The urge to hunt him down and finish him clawed at my chest. He’d sold her as casually as a baker might sell a loaf of bread. I forced myself to take a steadying breath, to push down the darkness that wanted to follow him into whatever hole he’d crawled into.
“Where are Teal and Flynn?” Grayson demanded. I couldn’t help but think he meant the question as a distraction.
It worked. I put aside fantasies of peeling the skin from the innkeeper’s worthless body. “Asleep.”
“Wake them,” Grayson directed. “We ride out as soon as possible.”
“Are you sure that’s wise?” Haven frowned and shook her head, clearly displeased with his edict.
He turned on her. “You’re questioning me?”
“You nearly died. You need to rest.”
Watching her challenge Grayson—bloody, exhausted, yet still standing her ground—I found myself lost in admiration. She’d nearly died tonight, had saved Grayson’s life, and here she was still fighting. Still refusing to back down.
“More will come.” His gaze swept over the pile of bodies.

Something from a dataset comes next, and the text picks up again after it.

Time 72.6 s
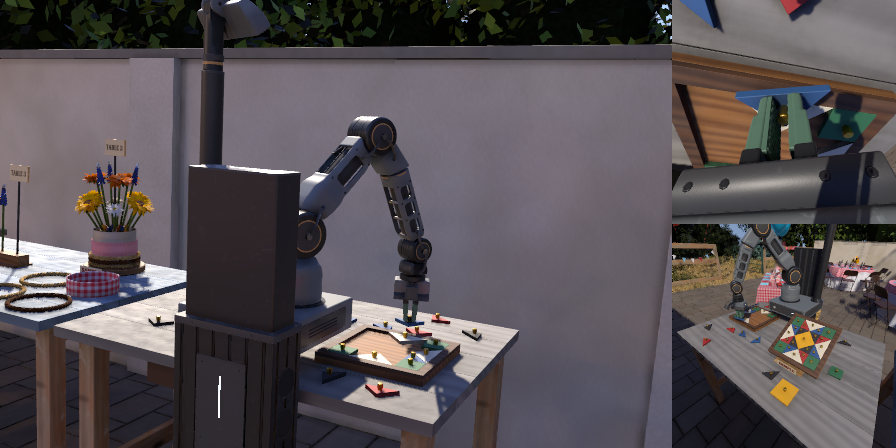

Planting her hands on her hips, she scowled at him. “You don’t know that.” Her defiance after everything she’d been through was magnificent. She was like a warrior queen of lore, and she called to emotions I’d kept buried for years.
Grayson, who wouldn’t recognize a warrior queen even if she stood over his prone body and defended him to the death, smoothed his face into its usual haughty expression, the one that seemed to annoy her the most. “I won’t take that risk.”
“We can defend a building.” Haven wasn’t done arguing. She crossed her arms over her chest. “On the road, we’ll be five tired travelers on four tired horses.”
“Pierce, get Flynn and Teal.”
Rather than do as he asked, I leaned against a miraculously clean bit of wall. “Haven makes a good point. We can stay till first light.”
Grayson swung his gaze to me. I’d known Grayson my whole life.
We were closer than blood, and I could read him, just as he could read me.
Right now, he was ready to explode—a calamitous combination of repressed emotion, unacknowledged lust, and guilt.
“Teal. Flynn. Now.” He spoke through gritted teeth.
With an apologetic glance at Haven, I went to rouse them.